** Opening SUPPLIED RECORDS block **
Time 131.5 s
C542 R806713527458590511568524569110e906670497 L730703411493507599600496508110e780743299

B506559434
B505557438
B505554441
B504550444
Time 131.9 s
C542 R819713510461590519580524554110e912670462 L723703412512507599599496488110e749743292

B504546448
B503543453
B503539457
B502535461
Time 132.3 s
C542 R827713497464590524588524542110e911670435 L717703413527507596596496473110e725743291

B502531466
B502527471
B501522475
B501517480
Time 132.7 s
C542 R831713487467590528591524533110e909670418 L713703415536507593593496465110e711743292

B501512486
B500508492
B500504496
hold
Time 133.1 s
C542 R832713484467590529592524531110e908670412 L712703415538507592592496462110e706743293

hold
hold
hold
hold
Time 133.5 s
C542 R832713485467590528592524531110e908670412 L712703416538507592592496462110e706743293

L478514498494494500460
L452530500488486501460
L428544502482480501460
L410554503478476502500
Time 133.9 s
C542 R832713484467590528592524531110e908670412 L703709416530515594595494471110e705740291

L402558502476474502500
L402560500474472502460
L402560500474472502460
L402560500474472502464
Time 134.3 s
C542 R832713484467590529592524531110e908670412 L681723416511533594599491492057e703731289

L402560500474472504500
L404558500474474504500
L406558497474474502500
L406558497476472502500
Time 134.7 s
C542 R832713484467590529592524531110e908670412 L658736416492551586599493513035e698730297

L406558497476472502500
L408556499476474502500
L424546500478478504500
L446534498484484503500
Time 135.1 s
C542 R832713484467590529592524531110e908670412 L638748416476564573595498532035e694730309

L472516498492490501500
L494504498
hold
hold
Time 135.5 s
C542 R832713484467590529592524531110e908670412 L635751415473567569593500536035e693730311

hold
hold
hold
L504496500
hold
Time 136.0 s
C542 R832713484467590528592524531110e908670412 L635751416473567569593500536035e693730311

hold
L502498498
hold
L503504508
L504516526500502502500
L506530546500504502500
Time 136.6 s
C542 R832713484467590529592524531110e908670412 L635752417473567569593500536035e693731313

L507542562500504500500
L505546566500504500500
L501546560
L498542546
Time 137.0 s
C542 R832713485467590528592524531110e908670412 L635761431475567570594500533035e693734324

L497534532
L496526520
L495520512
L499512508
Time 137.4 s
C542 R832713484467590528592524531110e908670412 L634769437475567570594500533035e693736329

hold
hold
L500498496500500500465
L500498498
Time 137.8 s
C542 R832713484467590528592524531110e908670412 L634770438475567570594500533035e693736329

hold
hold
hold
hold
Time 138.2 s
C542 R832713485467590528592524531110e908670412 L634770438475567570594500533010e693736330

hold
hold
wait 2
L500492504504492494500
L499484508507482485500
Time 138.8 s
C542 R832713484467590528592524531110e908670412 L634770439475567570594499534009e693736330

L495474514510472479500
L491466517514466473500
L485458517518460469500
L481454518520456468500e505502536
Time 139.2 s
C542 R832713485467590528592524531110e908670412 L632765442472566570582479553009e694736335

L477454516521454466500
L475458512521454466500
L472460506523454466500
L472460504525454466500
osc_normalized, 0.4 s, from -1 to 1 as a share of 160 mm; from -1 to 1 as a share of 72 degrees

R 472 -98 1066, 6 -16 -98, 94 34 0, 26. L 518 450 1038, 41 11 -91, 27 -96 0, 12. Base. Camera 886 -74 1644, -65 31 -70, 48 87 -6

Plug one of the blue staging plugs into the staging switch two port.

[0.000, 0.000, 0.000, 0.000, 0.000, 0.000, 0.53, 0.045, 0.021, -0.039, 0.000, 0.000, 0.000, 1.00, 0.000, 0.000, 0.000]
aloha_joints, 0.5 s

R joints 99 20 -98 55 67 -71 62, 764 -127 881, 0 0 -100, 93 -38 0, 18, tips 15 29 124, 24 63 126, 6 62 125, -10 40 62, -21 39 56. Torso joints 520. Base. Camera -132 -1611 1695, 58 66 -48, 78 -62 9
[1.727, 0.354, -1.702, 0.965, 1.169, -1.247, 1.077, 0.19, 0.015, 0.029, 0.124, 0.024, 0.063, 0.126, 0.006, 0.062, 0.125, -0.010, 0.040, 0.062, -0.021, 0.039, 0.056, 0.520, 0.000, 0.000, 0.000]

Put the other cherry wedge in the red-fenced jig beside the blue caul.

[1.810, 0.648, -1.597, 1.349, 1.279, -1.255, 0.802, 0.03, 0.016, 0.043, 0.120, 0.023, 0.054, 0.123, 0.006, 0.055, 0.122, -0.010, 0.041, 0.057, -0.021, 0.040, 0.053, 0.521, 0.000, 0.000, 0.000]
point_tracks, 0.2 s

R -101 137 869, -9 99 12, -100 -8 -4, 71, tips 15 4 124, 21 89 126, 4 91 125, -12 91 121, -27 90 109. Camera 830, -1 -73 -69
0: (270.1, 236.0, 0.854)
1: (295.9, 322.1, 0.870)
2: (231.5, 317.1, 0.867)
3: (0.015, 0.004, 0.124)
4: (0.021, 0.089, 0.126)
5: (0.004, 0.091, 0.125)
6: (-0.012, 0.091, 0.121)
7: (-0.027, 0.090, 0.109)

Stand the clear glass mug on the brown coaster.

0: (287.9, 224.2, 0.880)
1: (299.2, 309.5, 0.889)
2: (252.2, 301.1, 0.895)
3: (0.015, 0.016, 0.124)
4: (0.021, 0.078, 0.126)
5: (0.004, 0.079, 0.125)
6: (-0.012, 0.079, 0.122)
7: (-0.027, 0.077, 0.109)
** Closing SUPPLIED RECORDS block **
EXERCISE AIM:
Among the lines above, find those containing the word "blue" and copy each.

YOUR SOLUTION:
Plug one of the blue staging plugs into the staging switch two port.
Put the other cherry wedge in the red-fenced jig beside the blue caul.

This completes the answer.